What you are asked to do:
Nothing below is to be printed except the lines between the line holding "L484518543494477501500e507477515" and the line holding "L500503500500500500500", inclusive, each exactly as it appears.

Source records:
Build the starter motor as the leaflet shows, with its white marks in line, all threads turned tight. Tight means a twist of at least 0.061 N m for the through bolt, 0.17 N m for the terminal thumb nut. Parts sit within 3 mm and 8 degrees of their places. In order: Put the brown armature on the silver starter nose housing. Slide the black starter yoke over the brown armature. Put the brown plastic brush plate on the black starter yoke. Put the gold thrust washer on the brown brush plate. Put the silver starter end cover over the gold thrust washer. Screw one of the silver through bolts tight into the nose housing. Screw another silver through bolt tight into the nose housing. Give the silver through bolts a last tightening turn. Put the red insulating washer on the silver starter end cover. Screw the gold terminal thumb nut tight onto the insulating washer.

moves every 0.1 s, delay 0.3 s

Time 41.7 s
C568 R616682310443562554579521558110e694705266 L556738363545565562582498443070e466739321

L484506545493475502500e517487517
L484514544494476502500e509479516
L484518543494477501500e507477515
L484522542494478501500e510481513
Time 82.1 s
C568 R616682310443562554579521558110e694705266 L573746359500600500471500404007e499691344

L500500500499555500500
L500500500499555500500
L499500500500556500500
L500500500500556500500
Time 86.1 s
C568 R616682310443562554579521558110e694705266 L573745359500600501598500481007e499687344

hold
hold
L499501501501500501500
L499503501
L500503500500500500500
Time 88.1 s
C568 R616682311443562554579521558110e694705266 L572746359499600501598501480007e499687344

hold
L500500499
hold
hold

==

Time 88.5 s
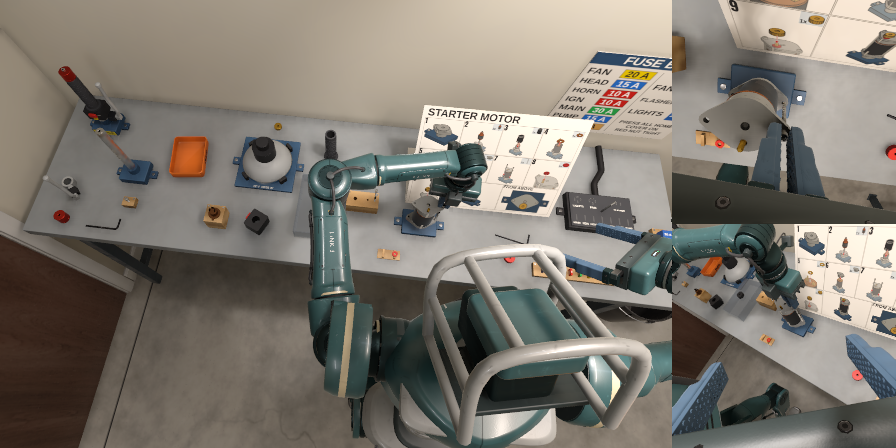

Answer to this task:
L484518543494477501500e507477515
L484522542494478501500e510481513
Time 82.1 s
C568 R616682310443562554579521558110e694705266 L573746359500600500471500404007e499691344

L500500500499555500500
L500500500499555500500
L499500500500556500500
L500500500500556500500
Time 86.1 s
C568 R616682310443562554579521558110e694705266 L573745359500600501598500481007e499687344

hold
hold
L499501501501500501500
L499503501
L500503500500500500500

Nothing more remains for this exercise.